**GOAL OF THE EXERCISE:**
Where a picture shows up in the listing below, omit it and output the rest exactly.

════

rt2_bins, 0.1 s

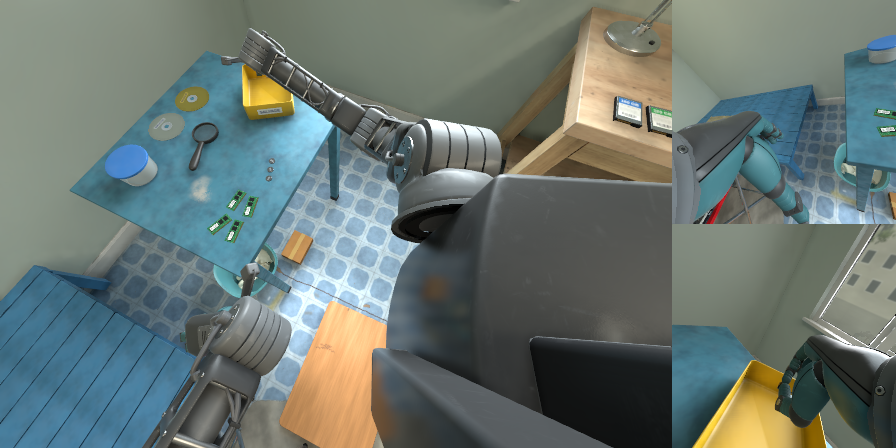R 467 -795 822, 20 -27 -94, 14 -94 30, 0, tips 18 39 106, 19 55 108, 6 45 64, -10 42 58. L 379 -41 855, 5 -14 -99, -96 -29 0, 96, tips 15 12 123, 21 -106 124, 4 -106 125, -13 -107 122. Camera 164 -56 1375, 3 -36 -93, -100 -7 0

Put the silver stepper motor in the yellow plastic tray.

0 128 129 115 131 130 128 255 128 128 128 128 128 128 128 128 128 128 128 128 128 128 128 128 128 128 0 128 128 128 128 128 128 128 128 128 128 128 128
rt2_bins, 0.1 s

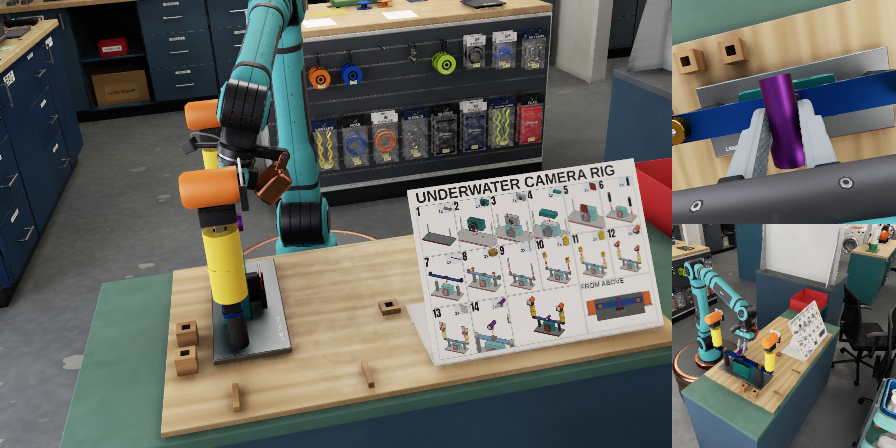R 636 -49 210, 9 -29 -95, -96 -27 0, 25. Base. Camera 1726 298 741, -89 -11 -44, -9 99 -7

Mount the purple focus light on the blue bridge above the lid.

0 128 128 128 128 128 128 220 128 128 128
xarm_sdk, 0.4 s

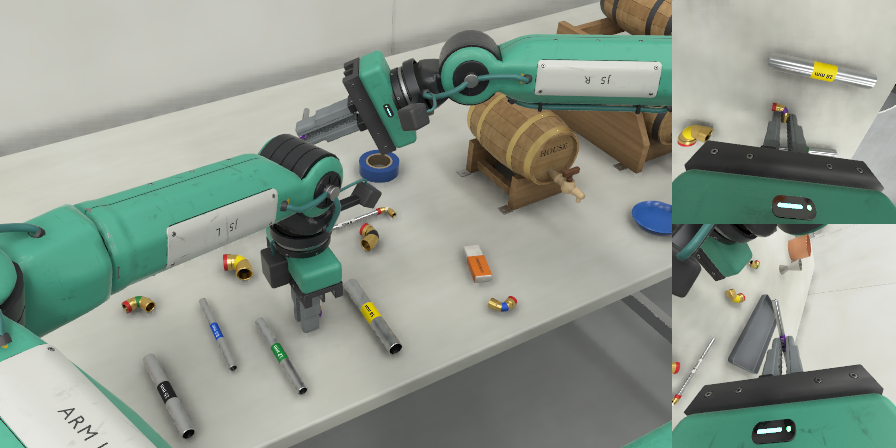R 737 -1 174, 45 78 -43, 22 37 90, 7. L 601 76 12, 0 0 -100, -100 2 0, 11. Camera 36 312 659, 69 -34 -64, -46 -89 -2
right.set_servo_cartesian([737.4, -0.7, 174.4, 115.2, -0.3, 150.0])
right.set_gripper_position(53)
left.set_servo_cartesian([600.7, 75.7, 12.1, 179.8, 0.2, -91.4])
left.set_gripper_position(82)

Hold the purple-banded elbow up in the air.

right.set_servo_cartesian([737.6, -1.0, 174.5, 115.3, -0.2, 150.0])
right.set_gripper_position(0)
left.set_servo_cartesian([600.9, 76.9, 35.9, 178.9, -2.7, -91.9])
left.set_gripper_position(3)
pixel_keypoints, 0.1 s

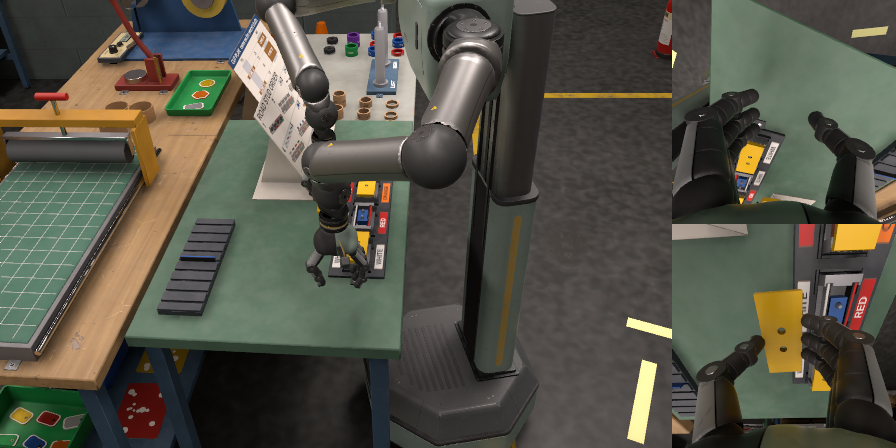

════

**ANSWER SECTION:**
rt2_bins, 0.1 s

R 467 -795 822, 20 -27 -94, 14 -94 30, 0, tips 18 39 106, 19 55 108, 6 45 64, -10 42 58. L 379 -41 855, 5 -14 -99, -96 -29 0, 96, tips 15 12 123, 21 -106 124, 4 -106 125, -13 -107 122. Camera 164 -56 1375, 3 -36 -93, -100 -7 0

Put the silver stepper motor in the yellow plastic tray.

0 128 129 115 131 130 128 255 128 128 128 128 128 128 128 128 128 128 128 128 128 128 128 128 128 128 0 128 128 128 128 128 128 128 128 128 128 128 128
rt2_bins, 0.1 s

R 636 -49 210, 9 -29 -95, -96 -27 0, 25. Base. Camera 1726 298 741, -89 -11 -44, -9 99 -7

Mount the purple focus light on the blue bridge above the lid.

0 128 128 128 128 128 128 220 128 128 128
xarm_sdk, 0.4 s

R 737 -1 174, 45 78 -43, 22 37 90, 7. L 601 76 12, 0 0 -100, -100 2 0, 11. Camera 36 312 659, 69 -34 -64, -46 -89 -2
right.set_servo_cartesian([737.4, -0.7, 174.4, 115.2, -0.3, 150.0])
right.set_gripper_position(53)
left.set_servo_cartesian([600.7, 75.7, 12.1, 179.8, 0.2, -91.4])
left.set_gripper_position(82)

Hold the purple-banded elbow up in the air.

right.set_servo_cartesian([737.6, -1.0, 174.5, 115.3, -0.2, 150.0])
right.set_gripper_position(0)
left.set_servo_cartesian([600.9, 76.9, 35.9, 178.9, -2.7, -91.9])
left.set_gripper_position(3)
pixel_keypoints, 0.1 s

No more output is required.